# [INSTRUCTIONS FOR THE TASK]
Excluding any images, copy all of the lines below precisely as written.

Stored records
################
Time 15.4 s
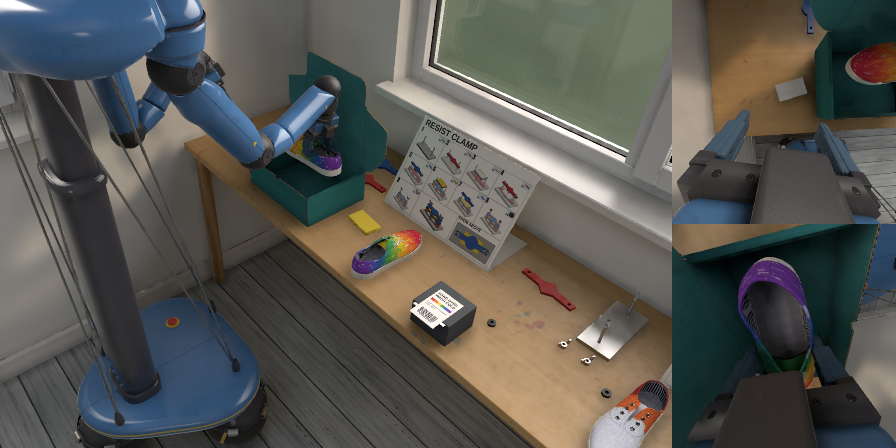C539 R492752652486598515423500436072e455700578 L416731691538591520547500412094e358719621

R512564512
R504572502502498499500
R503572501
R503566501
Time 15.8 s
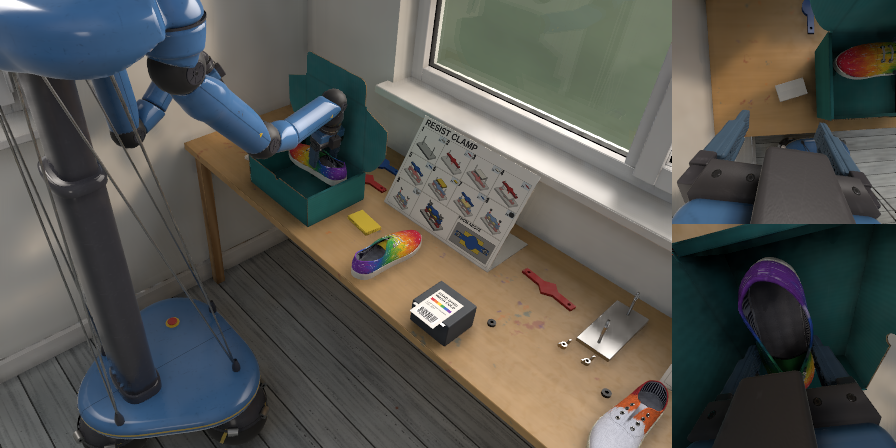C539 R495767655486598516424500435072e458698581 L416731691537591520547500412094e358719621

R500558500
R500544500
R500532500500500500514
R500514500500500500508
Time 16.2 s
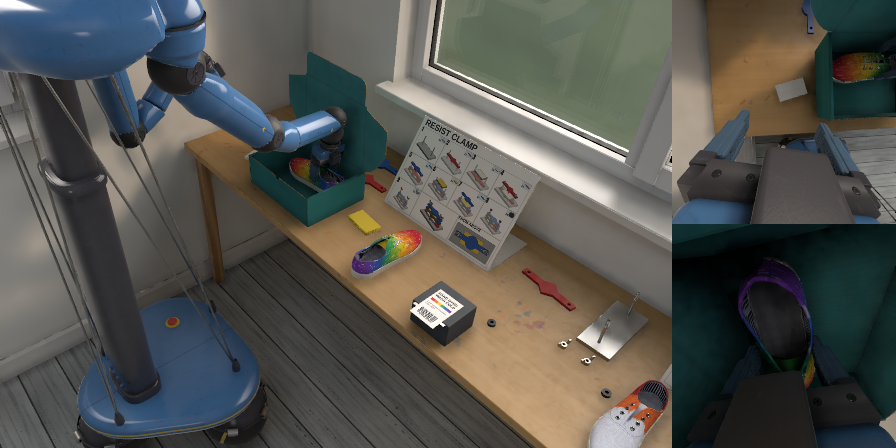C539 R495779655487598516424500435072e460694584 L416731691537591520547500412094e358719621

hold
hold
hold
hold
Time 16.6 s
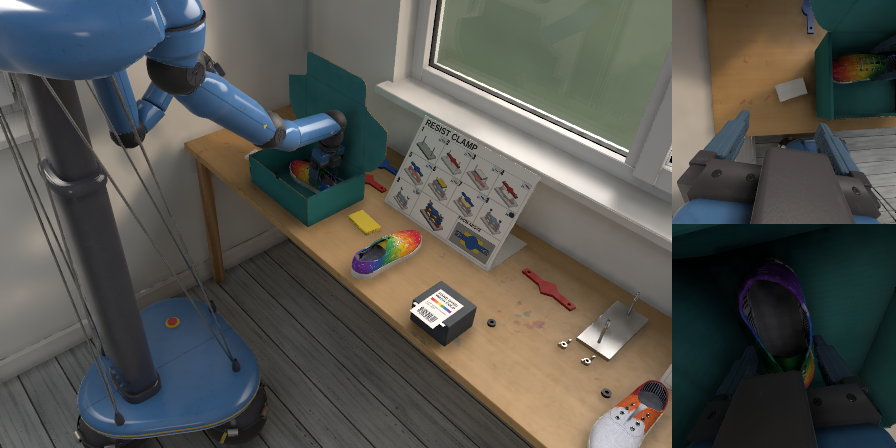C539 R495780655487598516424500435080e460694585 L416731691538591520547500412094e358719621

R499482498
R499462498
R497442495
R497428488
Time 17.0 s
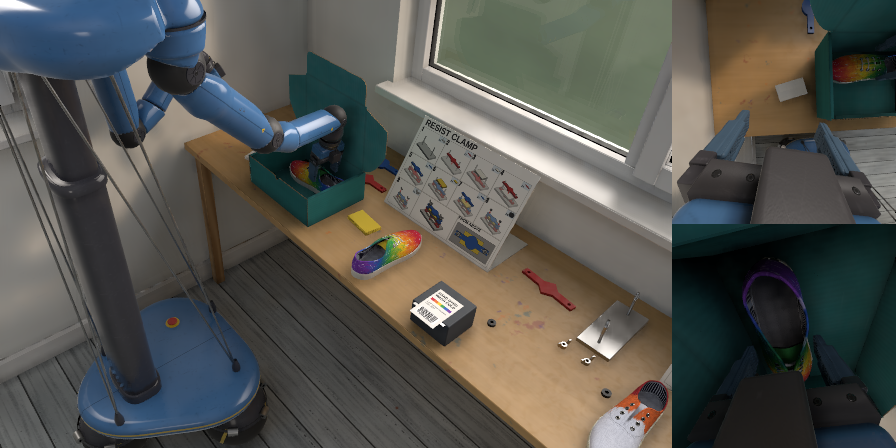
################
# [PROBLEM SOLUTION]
Time 15.4 s
C539 R492752652486598515423500436072e455700578 L416731691538591520547500412094e358719621

R512564512
R504572502502498499500
R503572501
R503566501
Time 15.8 s
C539 R495767655486598516424500435072e458698581 L416731691537591520547500412094e358719621

R500558500
R500544500
R500532500500500500514
R500514500500500500508
Time 16.2 s
C539 R495779655487598516424500435072e460694584 L416731691537591520547500412094e358719621

hold
hold
hold
hold
Time 16.6 s
C539 R495780655487598516424500435080e460694585 L416731691538591520547500412094e358719621

R499482498
R499462498
R497442495
R497428488
Time 17.0 s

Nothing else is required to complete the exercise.